Dolphin Address 16
June 26th 2006
Willem accompanied me to Gleninah. The pier wall runs in, sheltering a shallow slipway, continued by a sandy stretch easing down. The water was crystal clear with masses of very young sand eels and a few of these nasty lamp shade jellyfish. If need be I can carry the whole boat by myself, but Willem helped me to get it down to the water. I instructed him on the Nikon and the Everio capture and got into my wetsuit. First check was if I could get out in time before drowning. No bother at all. I sat in again and pushed myself out.
Then I let the mono kick in. You might have a burst of bad laughter. I did move, but hardly at pedestrian speed. Instead of sinking myself into the grim ridicule of tourist idiocy I kept on pumping, trying out different ways to counter the reacting up and down movement of the boat to the pushing and heaving of the mono.

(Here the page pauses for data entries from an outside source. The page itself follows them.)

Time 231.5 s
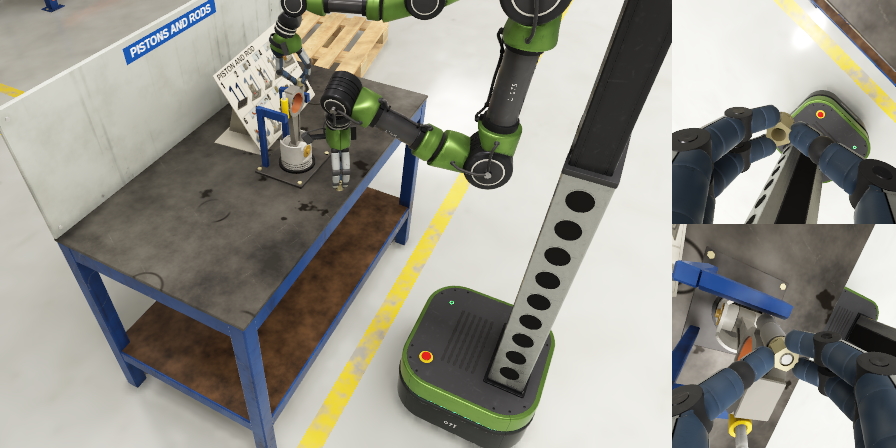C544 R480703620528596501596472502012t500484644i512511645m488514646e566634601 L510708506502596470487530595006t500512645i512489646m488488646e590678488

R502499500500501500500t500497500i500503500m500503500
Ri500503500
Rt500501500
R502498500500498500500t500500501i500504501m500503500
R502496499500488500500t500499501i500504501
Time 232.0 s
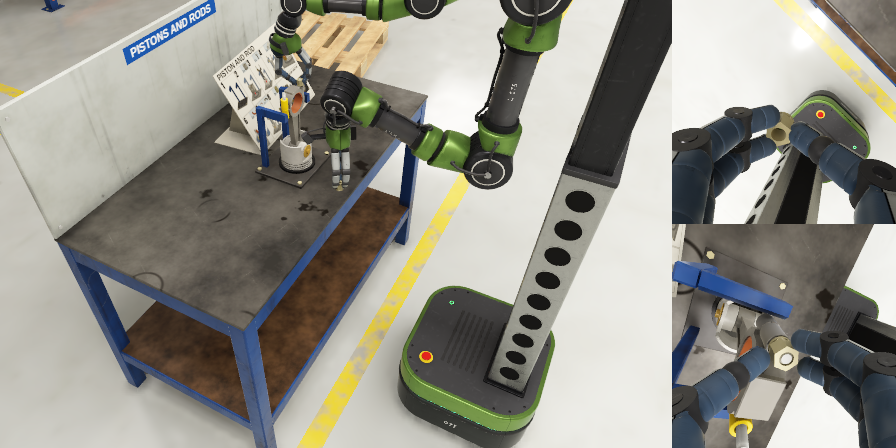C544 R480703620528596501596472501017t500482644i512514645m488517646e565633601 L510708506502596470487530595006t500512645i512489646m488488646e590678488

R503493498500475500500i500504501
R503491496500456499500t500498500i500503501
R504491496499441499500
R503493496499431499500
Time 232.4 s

I found that, having gained some speed it became easier to keep it up, but that was all the good news. So I got to troubleshooting. Ideally one of us should have been pumping inside the boat, while the other would have filmed the way the mono pushed away the water underneath(finally got the new Everio underwater housing in!). I could not hang outside the boat to look underneath as it would capsize.
Photo: Willem Verhulst
So I had to make do with mainly abstract thinking. Of course I looked underneath from under water myself, pushing and heaving the lever, but as I could not be inside at the same time it was also conjecture. When I sit in by my weight the boat hangs a bit backward. This alters the cutting angle of the mono into an upward tilt and therefore it is far less effective. So I am going to add a length of plywood to the back of the frame, making it longer and wider. On the picture you can see the blue of the wrapper of a 5 litre water bottle strung on top of the extremes of the frame wing. That I want to extend, hanging two 2 litre Coke bottles under the extremes on either side, more if need be. This would level the boat position effectively. I'm thinking to make the coke bottles swivel able, with a rudder attached, so they do not only make me float level, but are simultaneously effective in steering.
The mono I attached is the oldest and weakest that I have. I got rather tired from the pumping itself, not so much from the actual resistance. The lever does an excellent power job. So I'm going to construct an entirely new wing for under the boat that is much larger and allows a limited tilt to the hinged leading edge. Under the proper, level, angle it would be much more effective in push-off power and once it gets going it will be easier to keep feeding power, like it is with swimming the WW+mono. Between the extremes of the frame wing I want to stretch a sheet of rubber so the upstroke will squeeze backwards the cushion created between it and the bottom of the boat and the underside of the rubber sheet.
I’m not there by a long stretch, but I’m on my way.